Данила избегал смотреть на своего непрошеного попутчика и отвернулся к реке. Воды Буга уже вернулись в свои берега и лежали теперь ясные и спокойные; лишь порой загорались то здесь, то там алые отсветы заходящего солнца.
Наконец, длымчанин заговорил:
— Вот ходишь ты до нас, паничу, уж второй год. А зачем ходишь? Али худо тебе в твоих Ольшанах? Да и худо было бы — так и у нас ведь ты не у дел: и нам ты без надобности, да и сам себе места никак не найдешь.
Данила лишь молча пожал плечами.
— Товарищей у тебя тут нет, — продолжал Горюнец. — Хлопцы-то наши, я вижу, не больно тебя привечают.
На это Даниле тоже нечего было ответить.
— А хочешь знать, почему не привечают? Оттого, что знают они: что-то тебе надо от них. Мы, брат, на такое чутки. Ты на Леську-то не кивай — та молода еще, доверчива, а я вот тебя, голубя, насквозь вижу — немало таких на своем веку повидал. Я, братко, много чего повидал, недаром ведь пол-России пешком прошел. А другие видать не видали и знать еще ничего толком не знают, а сердцем-то чуют!
— А кто ты такой, чтобы мне тут указывать? — небрежно бросил Данила. — Твоя, что ли, Длымь? Купил ты ее? И меня ты не купил: захочу — приду, захочу — нет.
— Да кто тебе указывает, помилуй Боже! — усмехнулся Янка. — По мне, так ходи, коли нравится. Да только верно я тебе говорю: добра тебе тут не дождаться.
— Да я уж скоро и вовсе ходить у вам не буду, — заявил ольшанич. — Недосуг мне будет, жениться пора приспела.
— Значит, правду люди гутарят, женят тебя? — все с той же насмешкой спросил Горюнец.
— Ну не всем же, навроде тебя, бобылями сидеть! — отчего-то вдруг осмелел Данила.
По лицу бывшего солдата прошла судорога, под кожей заходили желваки, а в глазах на миг вспыхнула яростная, ненавидящая боль. Но Янка стерпел, смолчал, взял себя в руки.
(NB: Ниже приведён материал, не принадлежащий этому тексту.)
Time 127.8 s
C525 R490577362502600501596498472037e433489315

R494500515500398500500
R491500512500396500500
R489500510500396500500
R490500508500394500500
— И кого же родня засватала? — спросил он по-прежнему холодно и насмешливо.
— А тебе-то что за дело? Кого усватали — про то нам знать.
— Не вам, а им, — поправил Янка. — О тебе тут и речи нет, ты-то и на свинье рябой женишься, коли родня укажет.
Теперь сам Данила получил нежданный удар по больному месту. И тогда он — растерянный, перепуганный, вконец обозленный — бросил в Янке в лицо последний козырь:
— А хоть бы и свинья рябая — да роду честного! И мать ее, знаешь ли, не брюхатая под венцом стояла!